New regulation proposal could make the CQC responsible for taking action against health and safety incidents involving patients, explains Joanna Dirmikis

CQC would have jurisdiction over deaths arising from ward infections under new proposal

In response to the Francis Report of the Public Inquiry into Mid Staffordshire Foundation Trust, the Care Quality Commission, the Health and Safety Executive (HSE) and representatives of local authorities have drawn up a proposed liaison agreement, designed to ensure that there is co-ordinated and comprehensive regulation of health and safety for patients, service users, workers and other members of the public.

The consultation is now open. It closes on 31 December. Register and comment on the agreement before the consultation closes.

Terms of agreement

The proposal which is set out in the liaison agreement, is that from April 2015, the CQC will become responsible for taking regulatory action following health and safety incidents involving service users who use health and adult social care services which are regulated by the CQC.
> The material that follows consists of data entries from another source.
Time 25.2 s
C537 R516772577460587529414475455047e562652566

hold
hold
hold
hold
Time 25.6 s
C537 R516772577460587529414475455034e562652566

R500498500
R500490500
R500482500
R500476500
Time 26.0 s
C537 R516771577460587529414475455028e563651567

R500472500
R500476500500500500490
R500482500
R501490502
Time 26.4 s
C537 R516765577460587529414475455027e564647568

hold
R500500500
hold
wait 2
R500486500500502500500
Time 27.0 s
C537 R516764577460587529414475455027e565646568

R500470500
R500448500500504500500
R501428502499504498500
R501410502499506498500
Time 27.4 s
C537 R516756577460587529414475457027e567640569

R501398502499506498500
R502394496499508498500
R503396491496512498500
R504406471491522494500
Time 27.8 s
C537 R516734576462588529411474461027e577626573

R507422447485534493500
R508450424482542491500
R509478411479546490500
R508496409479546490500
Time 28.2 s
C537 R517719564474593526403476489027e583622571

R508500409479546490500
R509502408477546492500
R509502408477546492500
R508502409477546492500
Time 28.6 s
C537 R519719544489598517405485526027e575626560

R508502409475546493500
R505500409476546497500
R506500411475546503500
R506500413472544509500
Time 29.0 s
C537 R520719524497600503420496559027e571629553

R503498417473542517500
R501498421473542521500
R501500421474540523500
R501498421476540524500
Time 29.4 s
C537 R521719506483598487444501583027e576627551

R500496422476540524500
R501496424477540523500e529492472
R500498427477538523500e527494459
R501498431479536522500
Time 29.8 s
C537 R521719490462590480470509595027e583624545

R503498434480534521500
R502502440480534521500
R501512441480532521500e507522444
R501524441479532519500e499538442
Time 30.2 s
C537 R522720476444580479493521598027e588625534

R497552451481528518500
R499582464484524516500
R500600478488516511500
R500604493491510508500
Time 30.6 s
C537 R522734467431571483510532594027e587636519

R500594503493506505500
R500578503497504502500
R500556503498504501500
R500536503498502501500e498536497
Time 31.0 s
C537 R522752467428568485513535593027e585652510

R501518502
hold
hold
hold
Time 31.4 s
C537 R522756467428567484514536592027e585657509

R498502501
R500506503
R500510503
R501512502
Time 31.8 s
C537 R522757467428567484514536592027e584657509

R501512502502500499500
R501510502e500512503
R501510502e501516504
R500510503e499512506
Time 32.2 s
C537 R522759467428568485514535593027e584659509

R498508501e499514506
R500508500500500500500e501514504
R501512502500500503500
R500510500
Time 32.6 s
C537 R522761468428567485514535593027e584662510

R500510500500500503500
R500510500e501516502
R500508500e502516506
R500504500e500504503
The responsibility will be transferred from the HSE, which together with local authorities currently deals with these health and safety prosecutions.

This means that in cases where patients and service users have been seriously harmed or die due to unsafe care, the responsibility will now fall on the CQC to take action under the fundamental standards.

‘The CQC will become responsible for taking regulatory action following health and safety incidents involving service users’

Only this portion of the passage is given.